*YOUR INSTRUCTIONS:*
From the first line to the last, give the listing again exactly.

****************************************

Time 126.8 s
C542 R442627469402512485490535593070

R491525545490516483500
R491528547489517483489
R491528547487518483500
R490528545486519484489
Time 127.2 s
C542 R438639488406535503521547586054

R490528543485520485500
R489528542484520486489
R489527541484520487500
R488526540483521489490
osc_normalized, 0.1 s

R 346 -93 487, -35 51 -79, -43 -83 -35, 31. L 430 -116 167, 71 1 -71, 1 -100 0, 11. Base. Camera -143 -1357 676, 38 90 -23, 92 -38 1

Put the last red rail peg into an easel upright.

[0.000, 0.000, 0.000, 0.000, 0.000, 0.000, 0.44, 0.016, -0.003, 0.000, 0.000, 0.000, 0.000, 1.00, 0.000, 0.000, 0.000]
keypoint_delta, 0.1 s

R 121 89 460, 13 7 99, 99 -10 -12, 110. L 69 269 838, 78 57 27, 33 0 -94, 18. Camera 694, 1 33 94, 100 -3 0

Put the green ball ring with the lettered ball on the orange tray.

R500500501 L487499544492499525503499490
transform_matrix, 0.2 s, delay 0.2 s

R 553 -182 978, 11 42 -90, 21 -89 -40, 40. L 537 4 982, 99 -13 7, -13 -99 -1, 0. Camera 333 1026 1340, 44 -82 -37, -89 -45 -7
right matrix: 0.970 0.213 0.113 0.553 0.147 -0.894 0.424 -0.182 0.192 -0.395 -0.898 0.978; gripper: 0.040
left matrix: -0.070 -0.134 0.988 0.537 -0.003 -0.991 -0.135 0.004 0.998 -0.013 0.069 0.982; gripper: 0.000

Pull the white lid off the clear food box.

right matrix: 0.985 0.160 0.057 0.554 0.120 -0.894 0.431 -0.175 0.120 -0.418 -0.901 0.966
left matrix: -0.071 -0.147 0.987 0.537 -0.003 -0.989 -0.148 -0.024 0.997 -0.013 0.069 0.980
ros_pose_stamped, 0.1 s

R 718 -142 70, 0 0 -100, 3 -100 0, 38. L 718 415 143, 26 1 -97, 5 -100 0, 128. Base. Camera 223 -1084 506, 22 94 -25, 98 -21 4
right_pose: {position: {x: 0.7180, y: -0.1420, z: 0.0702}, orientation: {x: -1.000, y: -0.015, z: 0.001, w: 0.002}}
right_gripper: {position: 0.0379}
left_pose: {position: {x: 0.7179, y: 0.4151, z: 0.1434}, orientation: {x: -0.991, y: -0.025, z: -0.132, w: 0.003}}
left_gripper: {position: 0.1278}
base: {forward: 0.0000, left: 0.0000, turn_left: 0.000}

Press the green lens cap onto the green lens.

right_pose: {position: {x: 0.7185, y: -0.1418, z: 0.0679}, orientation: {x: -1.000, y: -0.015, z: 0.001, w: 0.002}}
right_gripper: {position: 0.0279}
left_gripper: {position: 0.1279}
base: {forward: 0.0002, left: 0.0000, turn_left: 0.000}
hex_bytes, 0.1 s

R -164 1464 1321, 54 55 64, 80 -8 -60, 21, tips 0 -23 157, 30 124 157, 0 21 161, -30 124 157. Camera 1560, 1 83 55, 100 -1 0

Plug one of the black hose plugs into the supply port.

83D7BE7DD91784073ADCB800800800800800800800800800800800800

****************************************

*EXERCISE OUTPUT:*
Time 126.8 s
C542 R442627469402512485490535593070

R491525545490516483500
R491528547489517483489
R491528547487518483500
R490528545486519484489
Time 127.2 s
C542 R438639488406535503521547586054

R490528543485520485500
R489528542484520486489
R489527541484520487500
R488526540483521489490
osc_normalized, 0.1 s

R 346 -93 487, -35 51 -79, -43 -83 -35, 31. L 430 -116 167, 71 1 -71, 1 -100 0, 11. Base. Camera -143 -1357 676, 38 90 -23, 92 -38 1

Put the last red rail peg into an easel upright.

[0.000, 0.000, 0.000, 0.000, 0.000, 0.000, 0.44, 0.016, -0.003, 0.000, 0.000, 0.000, 0.000, 1.00, 0.000, 0.000, 0.000]
keypoint_delta, 0.1 s

R 121 89 460, 13 7 99, 99 -10 -12, 110. L 69 269 838, 78 57 27, 33 0 -94, 18. Camera 694, 1 33 94, 100 -3 0

Put the green ball ring with the lettered ball on the orange tray.

R500500501 L487499544492499525503499490
transform_matrix, 0.2 s, delay 0.2 s

R 553 -182 978, 11 42 -90, 21 -89 -40, 40. L 537 4 982, 99 -13 7, -13 -99 -1, 0. Camera 333 1026 1340, 44 -82 -37, -89 -45 -7
right matrix: 0.970 0.213 0.113 0.553 0.147 -0.894 0.424 -0.182 0.192 -0.395 -0.898 0.978; gripper: 0.040
left matrix: -0.070 -0.134 0.988 0.537 -0.003 -0.991 -0.135 0.004 0.998 -0.013 0.069 0.982; gripper: 0.000

Pull the white lid off the clear food box.

right matrix: 0.985 0.160 0.057 0.554 0.120 -0.894 0.431 -0.175 0.120 -0.418 -0.901 0.966
left matrix: -0.071 -0.147 0.987 0.537 -0.003 -0.989 -0.148 -0.024 0.997 -0.013 0.069 0.980
ros_pose_stamped, 0.1 s

R 718 -142 70, 0 0 -100, 3 -100 0, 38. L 718 415 143, 26 1 -97, 5 -100 0, 128. Base. Camera 223 -1084 506, 22 94 -25, 98 -21 4
right_pose: {position: {x: 0.7180, y: -0.1420, z: 0.0702}, orientation: {x: -1.000, y: -0.015, z: 0.001, w: 0.002}}
right_gripper: {position: 0.0379}
left_pose: {position: {x: 0.7179, y: 0.4151, z: 0.1434}, orientation: {x: -0.991, y: -0.025, z: -0.132, w: 0.003}}
left_gripper: {position: 0.1278}
base: {forward: 0.0000, left: 0.0000, turn_left: 0.000}

Press the green lens cap onto the green lens.

right_pose: {position: {x: 0.7185, y: -0.1418, z: 0.0679}, orientation: {x: -1.000, y: -0.015, z: 0.001, w: 0.002}}
right_gripper: {position: 0.0279}
left_gripper: {position: 0.1279}
base: {forward: 0.0002, left: 0.0000, turn_left: 0.000}
hex_bytes, 0.1 s

R -164 1464 1321, 54 55 64, 80 -8 -60, 21, tips 0 -23 157, 30 124 157, 0 21 161, -30 124 157. Camera 1560, 1 83 55, 100 -1 0

Plug one of the black hose plugs into the supply port.

83D7BE7DD91784073ADCB800800800800800800800800800800800800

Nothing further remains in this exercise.